Begrenzt erscheinen die Möglichkeiten, durch Onlinedarstellung direkte Erstkäufe zu generieren – es sei denn, es handelt sich um Liebhaber, die aufgrund von Onlinebesprechungen in relevanten Foren einen Duft quasi blind kaufen.
Yu-Ting: Können Sie uns Best-Practices aus diesem Bereich nennen?
Dr. Kubartz: Bei den wichtigen best practices hat neben der Konzeptionierung (was für ein Konsument soll durch ein in welcher Form gestaltetes Parfum erreicht werden?) und dem Briefing diverser Zulieferer die Marktforschung eine besondere Rolle inne. Die großen Unternehmen verfolgen das Ziel, erfolgssichere Produkte zu lancieren. Nicht nur das Gesamtprodukt wird getestet, sondern alle Einzelteile (physisch wie nicht-physisch) parallel zu einander. Marktforschungsstrategien, Panels und weitere Tests existieren. Die Herangehensweise ist verständlich, denn die oft international vertriebenen Produkte sollen auf mehreren Märkten performen. Dabei kann es eine Herausforderung sein, die Marktforschung noch besser zu machen – denn trotz dieser Forschung ist kein Produkterfolg per se garantiert.
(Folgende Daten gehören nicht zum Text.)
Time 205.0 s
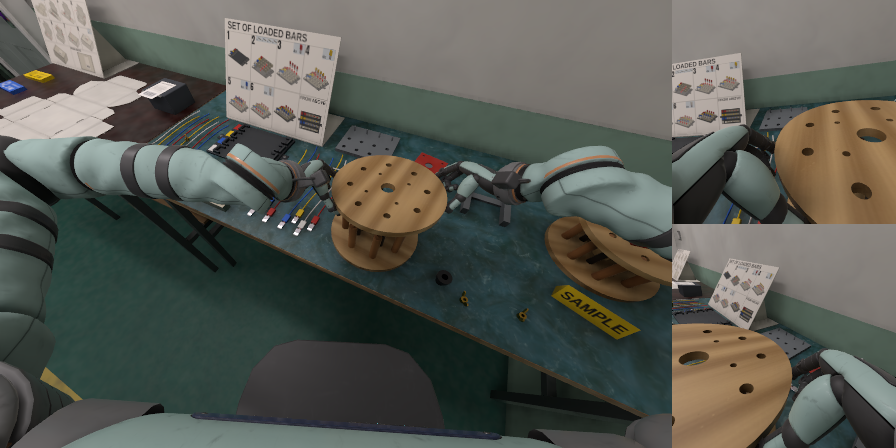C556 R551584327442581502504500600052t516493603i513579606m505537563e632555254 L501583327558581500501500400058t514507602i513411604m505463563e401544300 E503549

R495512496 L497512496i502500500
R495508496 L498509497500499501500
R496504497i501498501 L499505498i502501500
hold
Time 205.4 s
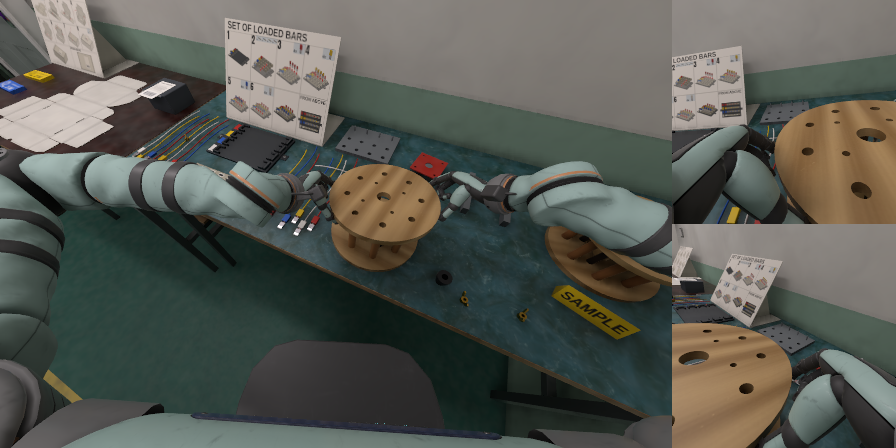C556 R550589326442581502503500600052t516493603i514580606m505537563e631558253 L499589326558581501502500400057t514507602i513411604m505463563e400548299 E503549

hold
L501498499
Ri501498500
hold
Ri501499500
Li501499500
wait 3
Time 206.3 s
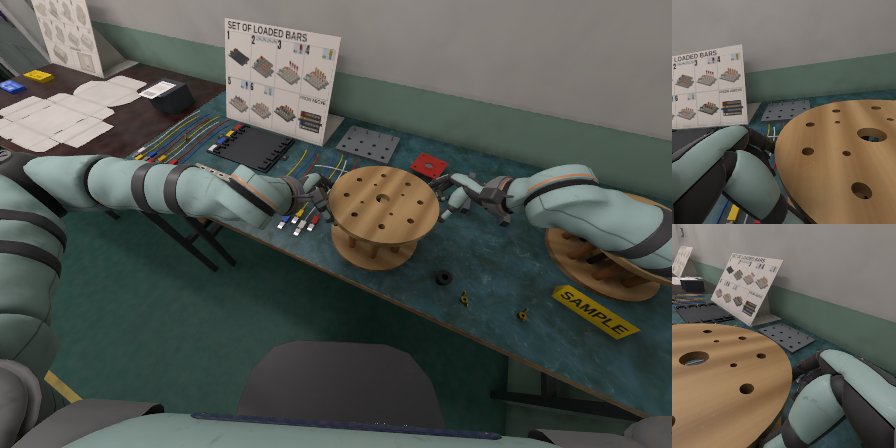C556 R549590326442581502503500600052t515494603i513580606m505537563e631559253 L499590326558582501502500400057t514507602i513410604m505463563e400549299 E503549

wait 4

Natürlich kann man zudem die Frage stellen, wie viel Inhaltstiefe ein dementsprechendes Produkt haben kann und muss. Abseits der Marktforschung bietet jedenfalls die kreative Nische mehr Freiheit, das zu machen, was die Markenmacher dahinter wollen. Sicher ist diese Freiheit nicht unendlich, doch ist der Handlungsspielraum weniger strukturiert als bei Großprojekten.
Yu-Ting: Vielen Dank Herr Dr. Kubartz, dass Sie sich Zeit für unser Interview genommen haben.
Dr. Kubartz: Es hat mich sehr gefreut – vielen Dank, Herr Liu.